Database locking is based on the premise that users should never be able to reach an edit screen if that edit cannot be completed. But what if you did allow them to proceed with an edit even though it might cause a conflict? What if instead of worrying about locking so as to avoid dueling edits, you allowed the edit and instead notified the user upon form submission if the edit could not be completed? How could you do this? It's quite simple.

All you need to do is keep a copy of the pre-edit data (perhaps in SESSION variables), and then when the user submits the edit form, SELECT the row to be edited and check that it is still the same as it was when the edit form was first created (you could also check that it still exists and was not deleted). If the row contents match the saved values you would save the edits, and if not you would notify the user (perhaps showing the various changes and prompting as you see fit). Of course, the data could change even within the time between checking the record and proceeding with the update. <CFTRANSACTION> and its ISOLATION attributes can help with that, depending on the database.
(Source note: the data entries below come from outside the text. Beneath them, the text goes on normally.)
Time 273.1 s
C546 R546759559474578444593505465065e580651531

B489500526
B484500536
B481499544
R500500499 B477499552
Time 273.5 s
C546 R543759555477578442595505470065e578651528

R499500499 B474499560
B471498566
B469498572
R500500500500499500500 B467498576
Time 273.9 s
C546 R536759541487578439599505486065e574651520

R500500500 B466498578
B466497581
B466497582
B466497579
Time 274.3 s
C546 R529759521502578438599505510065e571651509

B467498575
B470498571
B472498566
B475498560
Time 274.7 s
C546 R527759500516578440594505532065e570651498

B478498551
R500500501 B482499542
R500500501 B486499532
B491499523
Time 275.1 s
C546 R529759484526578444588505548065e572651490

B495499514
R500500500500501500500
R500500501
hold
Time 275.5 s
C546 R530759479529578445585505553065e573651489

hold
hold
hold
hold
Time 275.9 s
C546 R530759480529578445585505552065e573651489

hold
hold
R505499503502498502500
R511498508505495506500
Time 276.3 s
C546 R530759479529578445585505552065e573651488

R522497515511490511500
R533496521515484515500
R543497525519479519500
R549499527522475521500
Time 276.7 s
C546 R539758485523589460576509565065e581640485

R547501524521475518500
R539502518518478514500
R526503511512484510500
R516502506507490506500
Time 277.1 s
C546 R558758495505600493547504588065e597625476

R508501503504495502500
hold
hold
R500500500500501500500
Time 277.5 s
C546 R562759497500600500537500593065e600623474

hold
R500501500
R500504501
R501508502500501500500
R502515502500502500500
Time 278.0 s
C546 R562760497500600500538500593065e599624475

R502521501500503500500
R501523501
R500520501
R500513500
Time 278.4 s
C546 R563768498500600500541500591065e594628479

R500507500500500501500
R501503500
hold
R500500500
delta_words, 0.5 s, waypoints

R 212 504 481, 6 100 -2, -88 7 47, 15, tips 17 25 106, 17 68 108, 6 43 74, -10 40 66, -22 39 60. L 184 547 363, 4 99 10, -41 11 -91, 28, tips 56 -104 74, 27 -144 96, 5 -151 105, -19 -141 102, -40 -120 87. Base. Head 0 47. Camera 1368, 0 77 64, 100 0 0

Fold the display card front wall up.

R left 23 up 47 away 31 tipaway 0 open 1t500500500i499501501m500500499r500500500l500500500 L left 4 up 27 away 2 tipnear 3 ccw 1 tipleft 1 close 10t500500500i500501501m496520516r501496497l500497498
This is a very workable solution. The beauty of it is that there are no locks to clean up or time out, and the solution works even if edits are made using other clients.

Is there a downside? Yes, first of all you and your developers need to remember to do this for each update; the process cannot be enforced. In addition, this solution would be highly inappropriate for applications where there is a frequent risk of concurrent edits (fortunately this is usually not the case). And finally, the ColdFusion code is not trivial (although a well-written Custom Tag or CFC could make the job easier).

Summary
The inability to use standard database locks is a real problem, and one too often overlooked by application developers. This is not a ColdFusion limitation; it is a byproduct of the very nature of the Web. Talented developers have created all sorts of solutions to this problem, and I've presented three popular ones above. Try them, experiment, and if you come up with creative solutions of your own I'd love to hear about them.